Contractual Protection

Not all concentration is equal. A top customer contributing 25 percent of revenue under a five-year contract with minimum volume commitments presents less risk than the same contribution under annual purchase orders with no commitment.

The analysis should assess:

  • Contract duration and renewal terms for major customers
  • Minimum volume or spend commitments
  • Exclusivity or preferred supplier provisions
  • Termination notice periods and penalties
  • Historical contract renewal rates

Data Requirements

Customer concentration analysis requires customer-level revenue data over the full analysis period. This data typically comes from:

  • Accounts receivable sub-ledger: Invoice-level or customer-level revenue by period from the target's ERP system (SAP, Oracle, NetSuite, or equivalent)
  • Sales reporting systems: CRM or sales management tools that track customer-level activity
  • Management reports: Customer revenue schedules prepared by the target's finance team

The data extraction challenge is significant, particularly when the target uses multiple billing systems, operates across multiple entities (requiring consolidation of customer data), or has inconsistent customer coding across systems.

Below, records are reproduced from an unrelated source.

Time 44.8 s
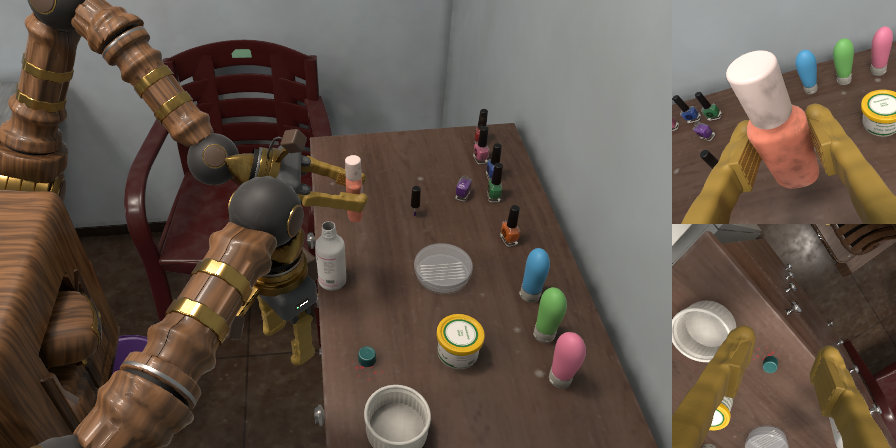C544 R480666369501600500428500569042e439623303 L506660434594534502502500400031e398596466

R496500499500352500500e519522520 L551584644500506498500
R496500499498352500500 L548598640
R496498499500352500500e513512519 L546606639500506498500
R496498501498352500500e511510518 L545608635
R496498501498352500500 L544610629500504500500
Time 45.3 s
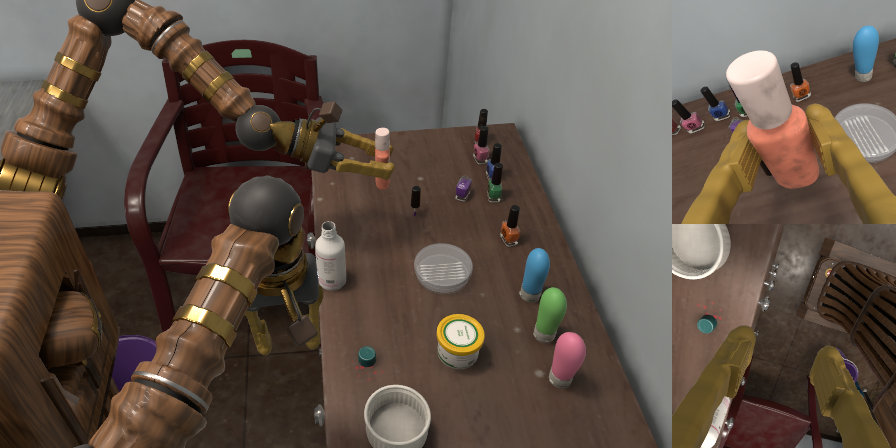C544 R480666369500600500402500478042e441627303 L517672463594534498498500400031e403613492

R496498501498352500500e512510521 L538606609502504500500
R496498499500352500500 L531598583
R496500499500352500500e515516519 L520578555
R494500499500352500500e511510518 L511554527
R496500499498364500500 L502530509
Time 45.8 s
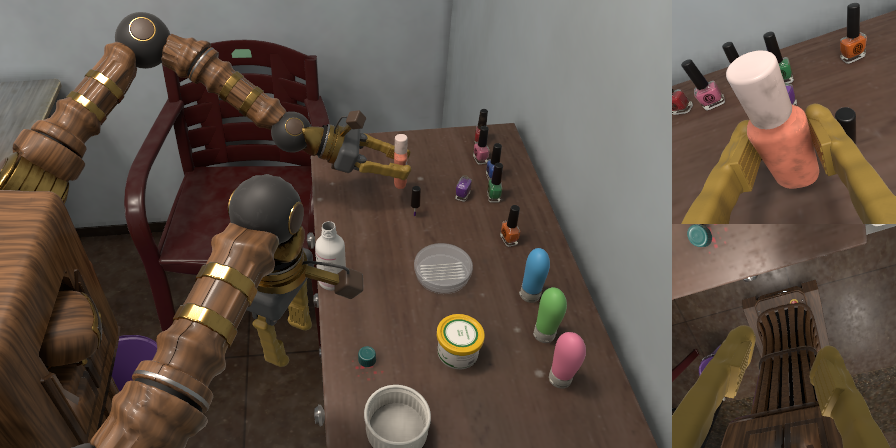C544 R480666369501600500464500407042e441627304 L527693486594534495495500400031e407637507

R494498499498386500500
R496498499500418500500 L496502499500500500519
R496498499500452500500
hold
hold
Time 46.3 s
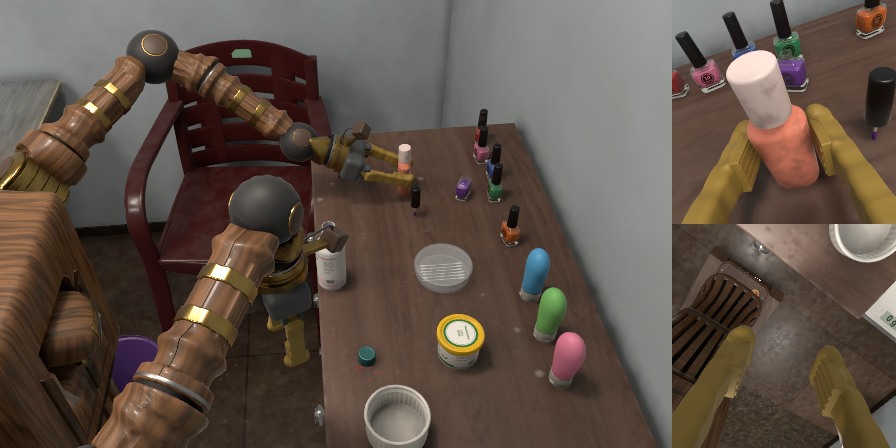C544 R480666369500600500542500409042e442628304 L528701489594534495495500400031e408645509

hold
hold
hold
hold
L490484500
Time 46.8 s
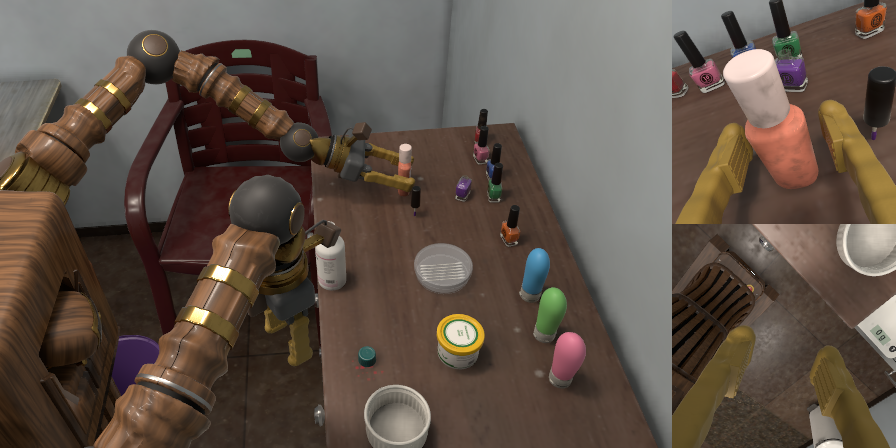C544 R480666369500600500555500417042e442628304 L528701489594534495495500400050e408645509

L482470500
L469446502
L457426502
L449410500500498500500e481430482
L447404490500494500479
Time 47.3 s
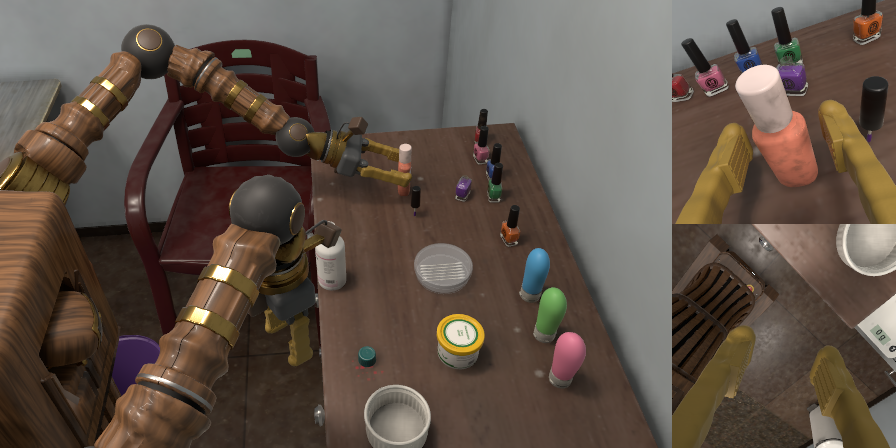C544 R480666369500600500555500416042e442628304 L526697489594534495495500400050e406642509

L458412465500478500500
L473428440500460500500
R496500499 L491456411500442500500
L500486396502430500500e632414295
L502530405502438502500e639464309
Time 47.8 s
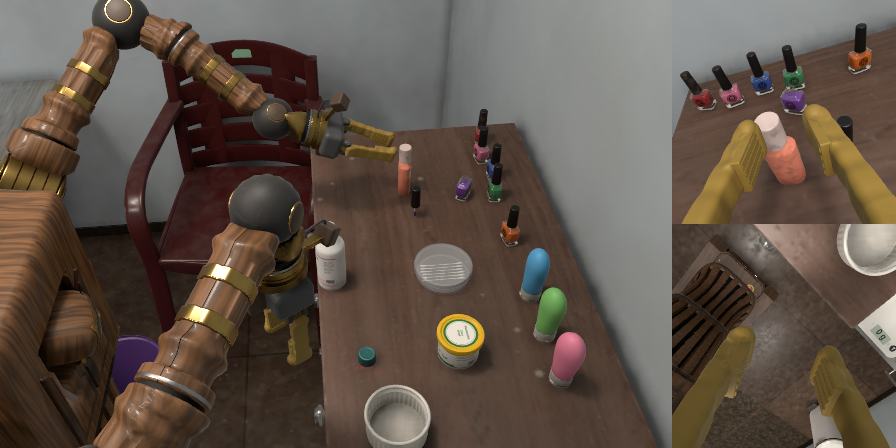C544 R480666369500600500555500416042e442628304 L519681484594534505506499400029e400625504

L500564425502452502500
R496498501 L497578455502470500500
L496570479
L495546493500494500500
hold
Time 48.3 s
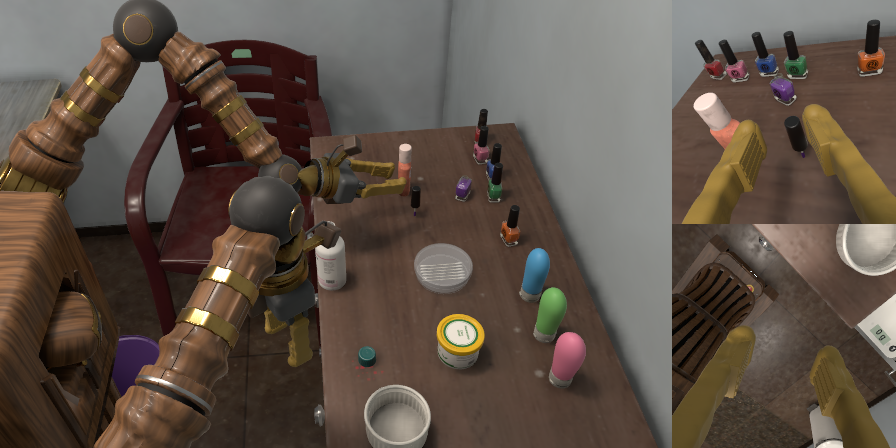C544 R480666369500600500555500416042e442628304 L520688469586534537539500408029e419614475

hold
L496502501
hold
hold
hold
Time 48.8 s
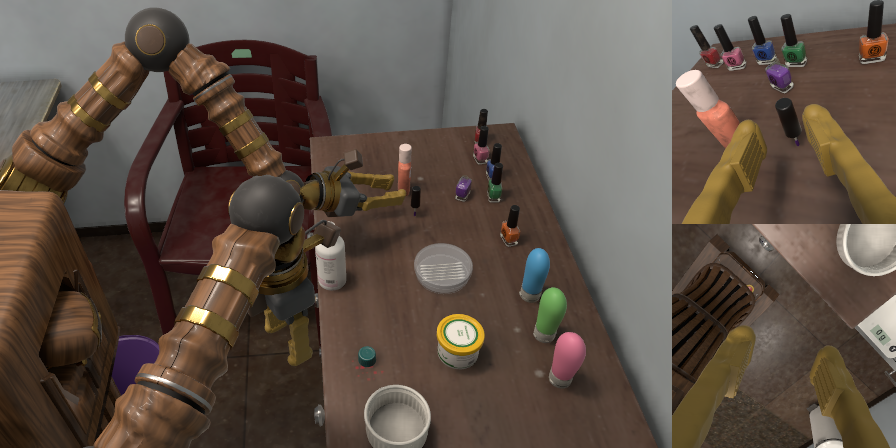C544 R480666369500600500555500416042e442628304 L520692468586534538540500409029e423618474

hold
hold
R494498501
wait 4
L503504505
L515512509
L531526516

Common data issues include:

  • Duplicate customer records: The same customer appears under different codes or names across entities or billing systems
  • Group versus entity analysis: A customer group (parent company and subsidiaries) may appear as multiple separate customers in the system. The true concentration at the customer group level is higher than the entity-level data suggests.
  • Currency effects: For international businesses, revenue data in local currencies must be converted consistently to enable meaningful comparison

Contextualizing the Findings

Raw concentration numbers need context to be useful for deal decisions:

Industry Benchmarks

Some industries inherently have higher customer concentration. A defense contractor with two government clients is different from a consumer goods company with the same concentration level. The analysis should reference industry norms where available.

Customer Quality

The risk associated with concentration depends on the identity and creditworthiness of the concentrated customers. Revenue concentration in a large, creditworthy multinational carries less risk than concentration in a small, leveraged customer.

Switching Costs

High switching costs (technical integration, regulatory approvals, qualification processes) reduce the practical risk of customer loss, even where contractual protection is limited.

Revenue Replacement Capability

The target's historical ability to replace lost revenue is relevant. If the target has lost a top-5 customer in the past and replaced the revenue within 12 months, the practical concentration risk is lower than the headline number suggests.

Presenting the Analysis

The deliverable should include:

  1. Summary table showing top customer revenue contributions and trends over the analysis period
  2. Waterfall analysis showing customer additions, losses, and net change by period
  3. Contract summary for material customers (terms, duration, renewal status)
  4. Risk assessment contextualizing the concentration level with industry, customer quality, and contractual factors

Each element must be traceable to the underlying data. Customer-level revenue figures should reconcile to the total revenue in the QoE analysis. Discrepancies between customer-level data and GL-level data must be investigated and explained.

The Deal Impact

Customer concentration directly affects deal structuring. High concentration may lead to:

  • Price adjustments: Lower multiples to reflect the risk premium
  • Earn-out provisions: Tying part of the purchase price to retention of key customers, as discussed in earnout analysis
  • Warranty and indemnity provisions: Seller representations about customer relationships
  • Key customer due diligence: Direct engagement with major customers (with seller permission) to assess relationship stability

The advisory team's analysis provides the factual basis for these commercial decisions. The rigor of the underlying customer data analysis directly influences the quality of those decisions.